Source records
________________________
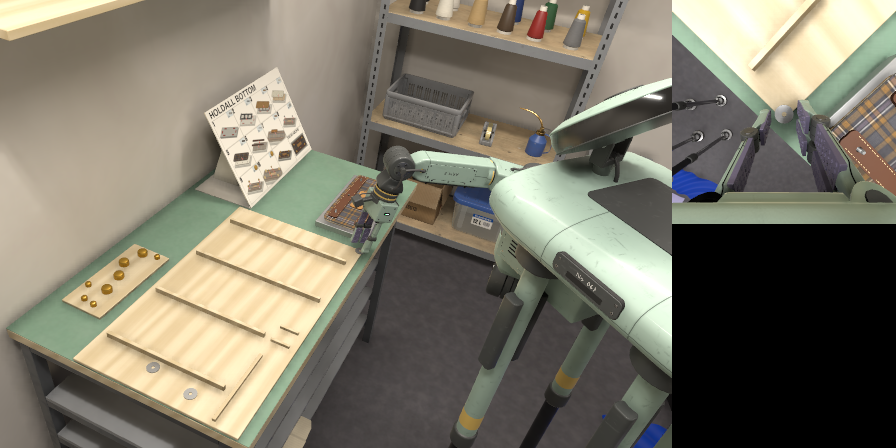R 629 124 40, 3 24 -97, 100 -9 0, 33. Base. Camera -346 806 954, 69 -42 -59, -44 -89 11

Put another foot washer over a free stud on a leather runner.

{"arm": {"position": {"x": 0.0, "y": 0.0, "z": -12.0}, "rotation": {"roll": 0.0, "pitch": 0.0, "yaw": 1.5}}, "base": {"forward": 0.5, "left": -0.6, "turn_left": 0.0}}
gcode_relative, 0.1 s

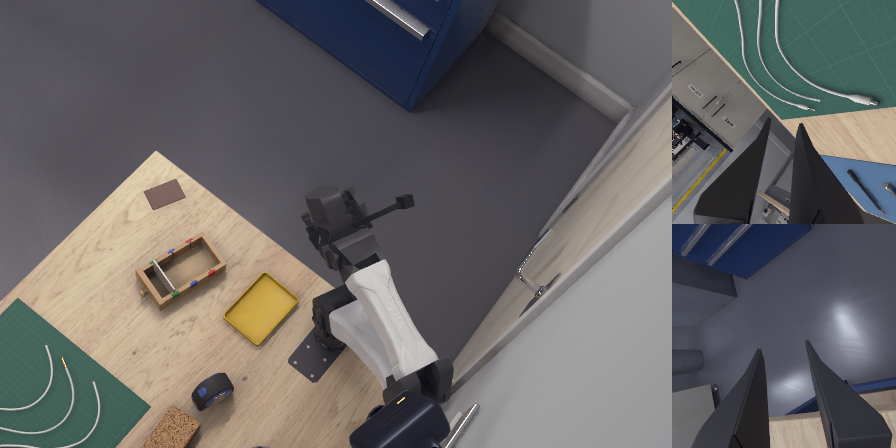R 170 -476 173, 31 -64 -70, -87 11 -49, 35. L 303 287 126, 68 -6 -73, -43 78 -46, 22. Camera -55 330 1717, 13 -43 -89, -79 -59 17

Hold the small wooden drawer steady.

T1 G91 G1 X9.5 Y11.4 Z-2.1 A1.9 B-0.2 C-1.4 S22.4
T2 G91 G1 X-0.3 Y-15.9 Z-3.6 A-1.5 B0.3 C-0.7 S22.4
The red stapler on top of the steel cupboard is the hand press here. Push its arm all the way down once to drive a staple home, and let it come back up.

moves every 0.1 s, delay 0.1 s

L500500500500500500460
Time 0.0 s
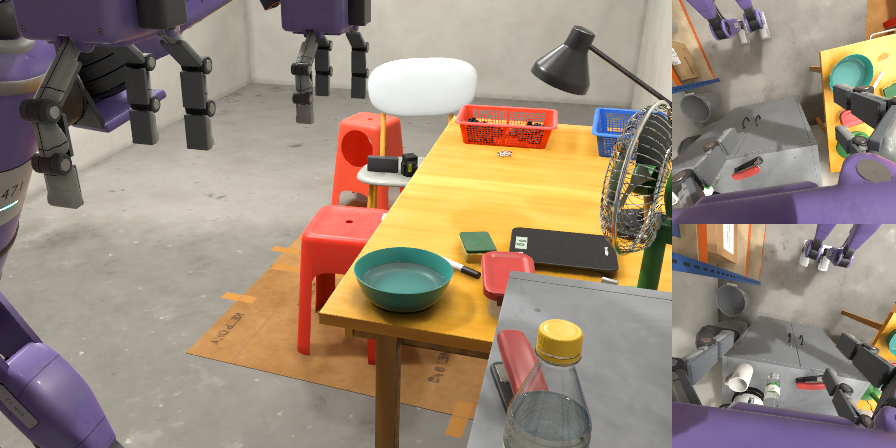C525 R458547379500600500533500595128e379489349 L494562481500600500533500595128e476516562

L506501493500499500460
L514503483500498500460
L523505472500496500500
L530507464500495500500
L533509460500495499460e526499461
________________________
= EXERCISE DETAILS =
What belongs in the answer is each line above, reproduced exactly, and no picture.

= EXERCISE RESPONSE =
R 629 124 40, 3 24 -97, 100 -9 0, 33. Base. Camera -346 806 954, 69 -42 -59, -44 -89 11

Put another foot washer over a free stud on a leather runner.

{"arm": {"position": {"x": 0.0, "y": 0.0, "z": -12.0}, "rotation": {"roll": 0.0, "pitch": 0.0, "yaw": 1.5}}, "base": {"forward": 0.5, "left": -0.6, "turn_left": 0.0}}
gcode_relative, 0.1 s

R 170 -476 173, 31 -64 -70, -87 11 -49, 35. L 303 287 126, 68 -6 -73, -43 78 -46, 22. Camera -55 330 1717, 13 -43 -89, -79 -59 17

Hold the small wooden drawer steady.

T1 G91 G1 X9.5 Y11.4 Z-2.1 A1.9 B-0.2 C-1.4 S22.4
T2 G91 G1 X-0.3 Y-15.9 Z-3.6 A-1.5 B0.3 C-0.7 S22.4
The red stapler on top of the steel cupboard is the hand press here. Push its arm all the way down once to drive a staple home, and let it come back up.

moves every 0.1 s, delay 0.1 s

L500500500500500500460
Time 0.0 s
C525 R458547379500600500533500595128e379489349 L494562481500600500533500595128e476516562

L506501493500499500460
L514503483500498500460
L523505472500496500500
L530507464500495500500
L533509460500495499460e526499461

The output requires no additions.